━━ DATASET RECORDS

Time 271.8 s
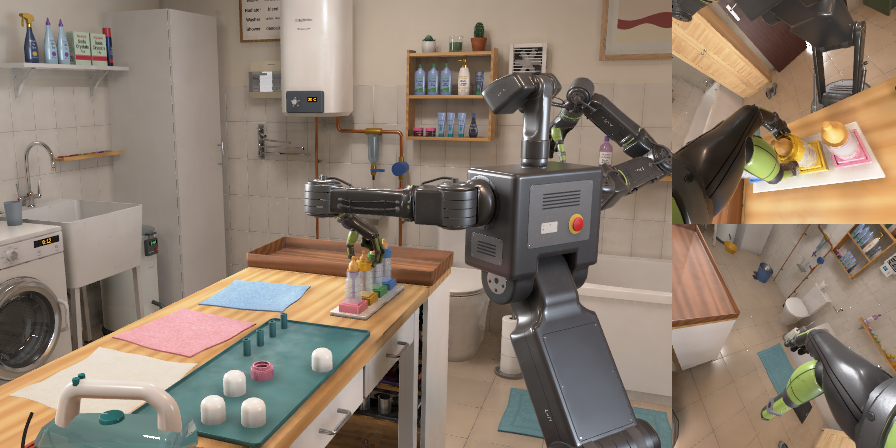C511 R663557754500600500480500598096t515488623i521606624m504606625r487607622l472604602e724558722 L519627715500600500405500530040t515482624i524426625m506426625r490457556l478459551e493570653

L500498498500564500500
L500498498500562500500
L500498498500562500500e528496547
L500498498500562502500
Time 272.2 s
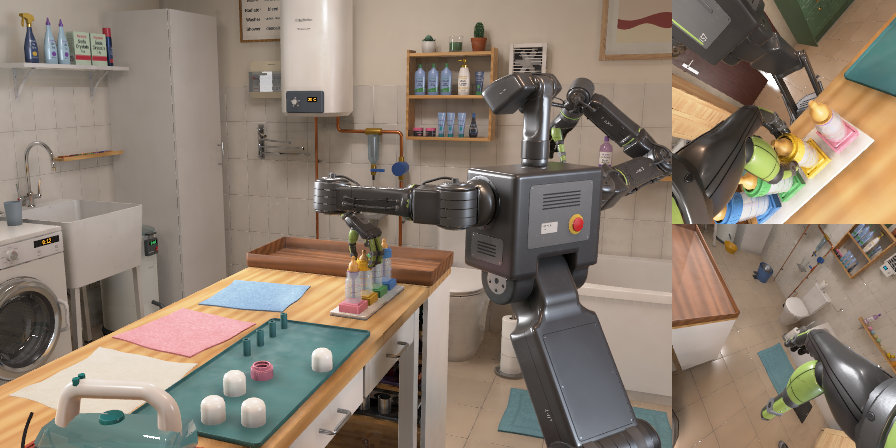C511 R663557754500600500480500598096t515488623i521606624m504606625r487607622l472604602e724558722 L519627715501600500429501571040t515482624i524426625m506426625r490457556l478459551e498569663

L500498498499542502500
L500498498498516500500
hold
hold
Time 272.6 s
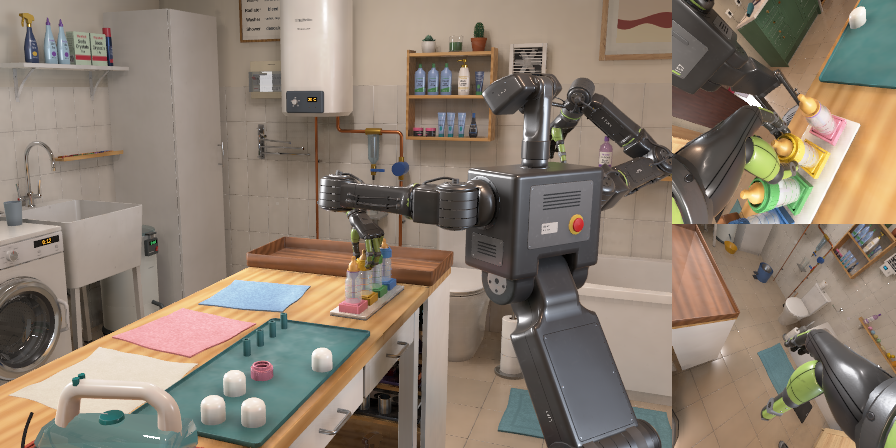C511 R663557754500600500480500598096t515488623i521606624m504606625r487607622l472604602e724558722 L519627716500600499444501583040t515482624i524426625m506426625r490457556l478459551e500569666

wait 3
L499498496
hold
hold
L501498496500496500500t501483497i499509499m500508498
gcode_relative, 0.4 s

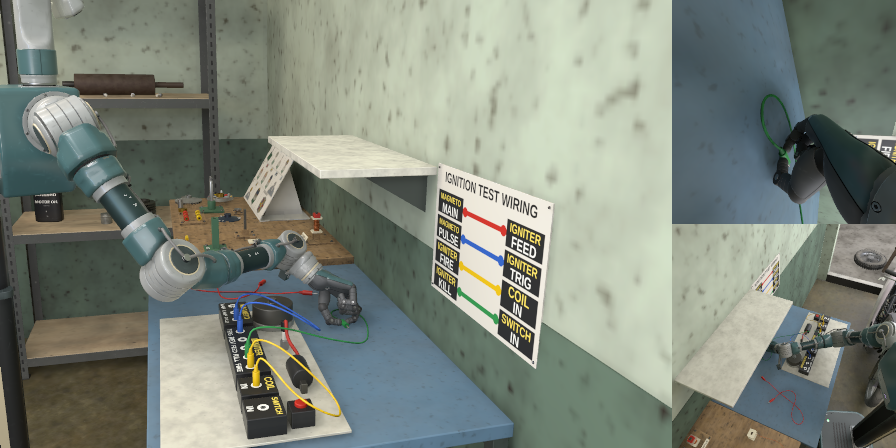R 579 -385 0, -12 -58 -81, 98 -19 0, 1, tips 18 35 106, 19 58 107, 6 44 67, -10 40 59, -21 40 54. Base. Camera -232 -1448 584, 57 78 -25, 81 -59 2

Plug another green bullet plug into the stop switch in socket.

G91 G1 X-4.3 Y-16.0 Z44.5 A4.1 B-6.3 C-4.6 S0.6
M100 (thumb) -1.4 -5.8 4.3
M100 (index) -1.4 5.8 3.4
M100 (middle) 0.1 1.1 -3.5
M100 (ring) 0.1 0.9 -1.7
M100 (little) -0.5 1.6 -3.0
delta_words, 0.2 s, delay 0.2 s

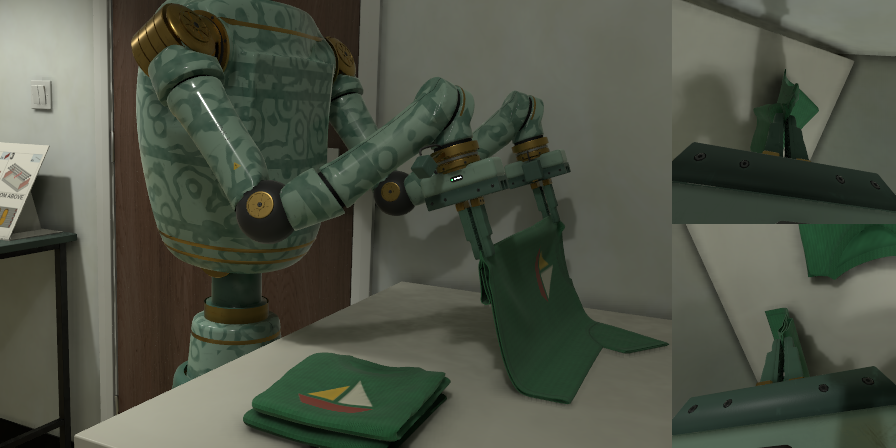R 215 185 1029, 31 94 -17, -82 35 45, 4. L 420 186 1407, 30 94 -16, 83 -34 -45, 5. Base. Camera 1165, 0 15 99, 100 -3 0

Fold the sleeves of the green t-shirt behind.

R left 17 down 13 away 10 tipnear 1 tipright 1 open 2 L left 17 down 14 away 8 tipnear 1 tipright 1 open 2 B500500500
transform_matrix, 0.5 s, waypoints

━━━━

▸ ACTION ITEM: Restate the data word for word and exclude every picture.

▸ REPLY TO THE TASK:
Time 271.8 s
C511 R663557754500600500480500598096t515488623i521606624m504606625r487607622l472604602e724558722 L519627715500600500405500530040t515482624i524426625m506426625r490457556l478459551e493570653

L500498498500564500500
L500498498500562500500
L500498498500562500500e528496547
L500498498500562502500
Time 272.2 s
C511 R663557754500600500480500598096t515488623i521606624m504606625r487607622l472604602e724558722 L519627715501600500429501571040t515482624i524426625m506426625r490457556l478459551e498569663

L500498498499542502500
L500498498498516500500
hold
hold
Time 272.6 s
C511 R663557754500600500480500598096t515488623i521606624m504606625r487607622l472604602e724558722 L519627716500600499444501583040t515482624i524426625m506426625r490457556l478459551e500569666

wait 3
L499498496
hold
hold
L501498496500496500500t501483497i499509499m500508498
gcode_relative, 0.4 s

R 579 -385 0, -12 -58 -81, 98 -19 0, 1, tips 18 35 106, 19 58 107, 6 44 67, -10 40 59, -21 40 54. Base. Camera -232 -1448 584, 57 78 -25, 81 -59 2

Plug another green bullet plug into the stop switch in socket.

G91 G1 X-4.3 Y-16.0 Z44.5 A4.1 B-6.3 C-4.6 S0.6
M100 (thumb) -1.4 -5.8 4.3
M100 (index) -1.4 5.8 3.4
M100 (middle) 0.1 1.1 -3.5
M100 (ring) 0.1 0.9 -1.7
M100 (little) -0.5 1.6 -3.0
delta_words, 0.2 s, delay 0.2 s

R 215 185 1029, 31 94 -17, -82 35 45, 4. L 420 186 1407, 30 94 -16, 83 -34 -45, 5. Base. Camera 1165, 0 15 99, 100 -3 0

Fold the sleeves of the green t-shirt behind.

R left 17 down 13 away 10 tipnear 1 tipright 1 open 2 L left 17 down 14 away 8 tipnear 1 tipright 1 open 2 B500500500
transform_matrix, 0.5 s, waypoints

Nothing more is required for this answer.